Enflasyon geri mi dönüyor?
ABD’nin ardından Kanada, İspanya, Fransa ve son olarak Almanya’da açıklanan enflasyon verisinin beklentilerin ve önceki ayın üzerinde gerçekleşmesi enflasyon korkularını bir kez daha körükledi. Aslında yukarıdaki sorunun cevabı zaten gitmemişti ki olacak. Zira düşüş trendine girmiş olsa da gelişmiş ülkelerin eşik olarak gördüğü yüzde 2 seviyesinin çok üzerinde seyreden bir enflasyon söz konusu.

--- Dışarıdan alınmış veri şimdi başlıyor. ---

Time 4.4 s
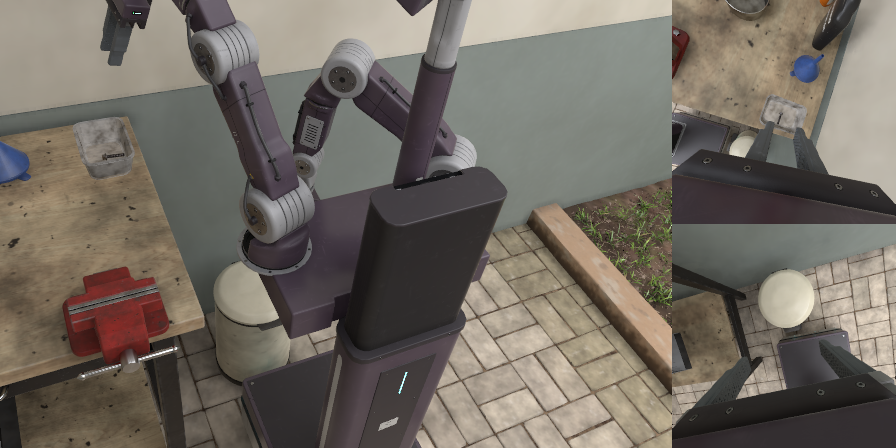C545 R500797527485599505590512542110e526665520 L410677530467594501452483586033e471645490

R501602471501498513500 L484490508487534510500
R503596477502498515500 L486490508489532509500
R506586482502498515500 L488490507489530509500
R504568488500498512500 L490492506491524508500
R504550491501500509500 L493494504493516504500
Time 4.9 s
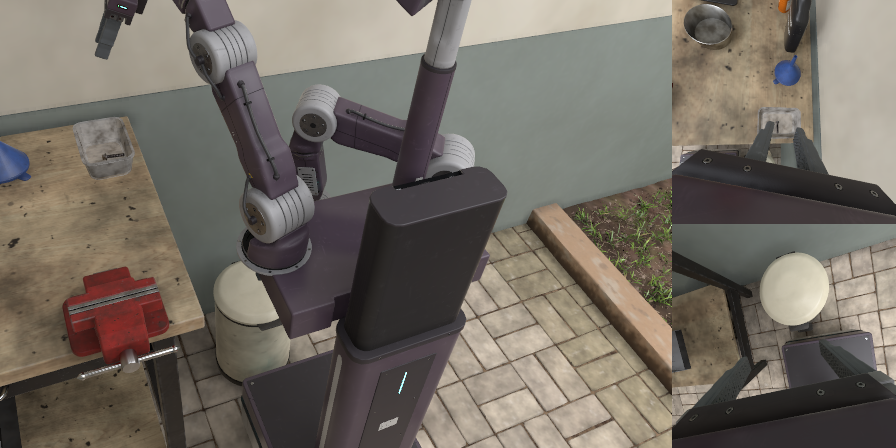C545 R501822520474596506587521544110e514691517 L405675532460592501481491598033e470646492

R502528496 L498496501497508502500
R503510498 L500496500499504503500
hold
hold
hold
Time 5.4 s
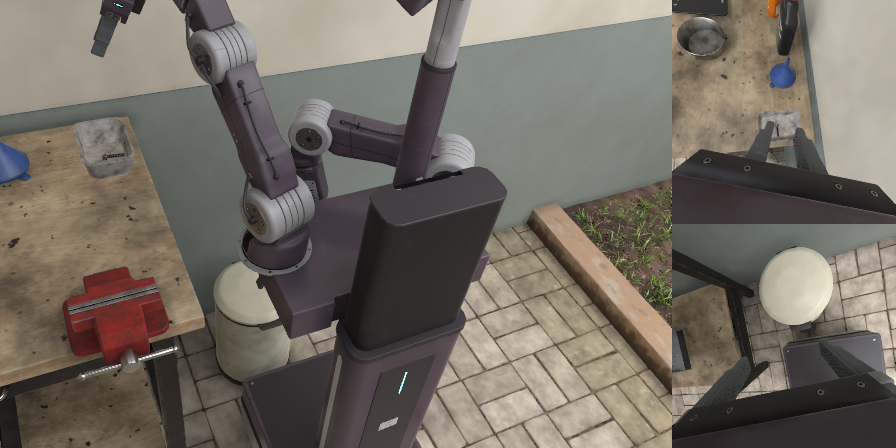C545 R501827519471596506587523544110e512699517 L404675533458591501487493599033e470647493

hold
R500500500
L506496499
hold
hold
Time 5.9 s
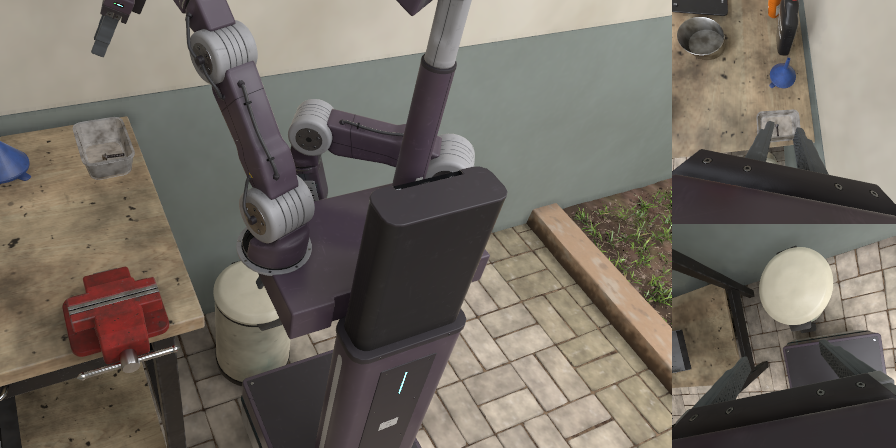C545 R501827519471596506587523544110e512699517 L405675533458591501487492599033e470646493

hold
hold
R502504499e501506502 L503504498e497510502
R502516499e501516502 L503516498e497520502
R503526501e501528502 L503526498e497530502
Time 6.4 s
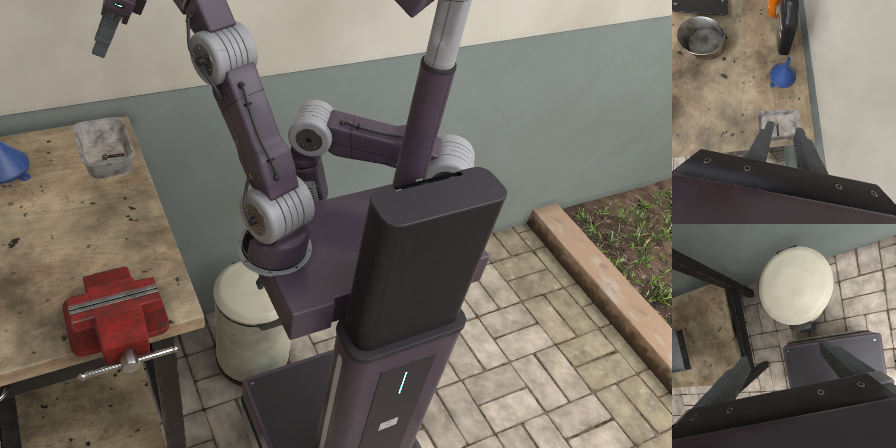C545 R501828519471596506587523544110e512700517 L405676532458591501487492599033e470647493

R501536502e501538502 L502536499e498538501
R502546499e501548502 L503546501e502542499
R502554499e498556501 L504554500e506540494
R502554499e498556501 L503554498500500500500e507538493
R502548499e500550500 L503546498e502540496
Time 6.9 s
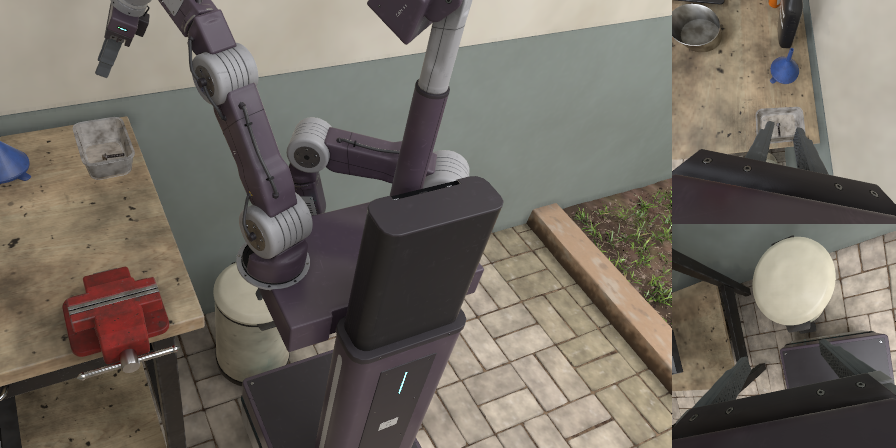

Ancak ocak ayında ani bir yükseliş kaydedilmesi merkez bankalarının kenara çekilmesi için doğru zamanda olmadığımızı düşündürdü.

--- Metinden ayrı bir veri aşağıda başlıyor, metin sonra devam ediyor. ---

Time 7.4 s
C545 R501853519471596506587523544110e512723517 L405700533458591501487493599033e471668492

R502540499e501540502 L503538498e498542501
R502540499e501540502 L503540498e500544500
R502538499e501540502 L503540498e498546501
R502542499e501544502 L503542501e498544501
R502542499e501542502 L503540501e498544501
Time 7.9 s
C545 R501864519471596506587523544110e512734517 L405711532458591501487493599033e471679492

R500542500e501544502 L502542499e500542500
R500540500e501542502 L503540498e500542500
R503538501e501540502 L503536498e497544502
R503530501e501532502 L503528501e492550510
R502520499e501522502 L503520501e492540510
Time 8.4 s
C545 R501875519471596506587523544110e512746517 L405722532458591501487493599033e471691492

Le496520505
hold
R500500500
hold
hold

Öncelikle enflasyonun yeniden yüzde 2 seviyesine gerilemesinin kısa vadede mümkün olmadığını kabul etmemiz gerekiyor. Covid, kapatmalarla beraber gelen tedarik zincirinde yaşanan aksamalar ve ABD başta olmak üzere pek çok devletin vatandaşına nakdi destekte bulunması ile kontrolden çıkan mal talebinin normalleşmesi ile bu kalemde sert bir dezenflasyon gördük. Ancak tedarik zincirinin normalleşmesini takip ettiğimiz gösterge hala Covid öncesi seviyesine dönmüş değil. Çin’de açılmanın tamamlanmasına rağmen sıkıntının devam ediyor olması ve Batı ile Çin gerginliğinin artması 2020 öncesi tedarik zinciri mükemmeliyetine bir daha önemeyeceğimizi düşündürüyor. Muhakkak ki her türlü mal ve ürün yine üretilecektir. Ancak en optimal bölgede en ucuz fiyata değil, dost bir ülkede daha pahalı bir fiyata.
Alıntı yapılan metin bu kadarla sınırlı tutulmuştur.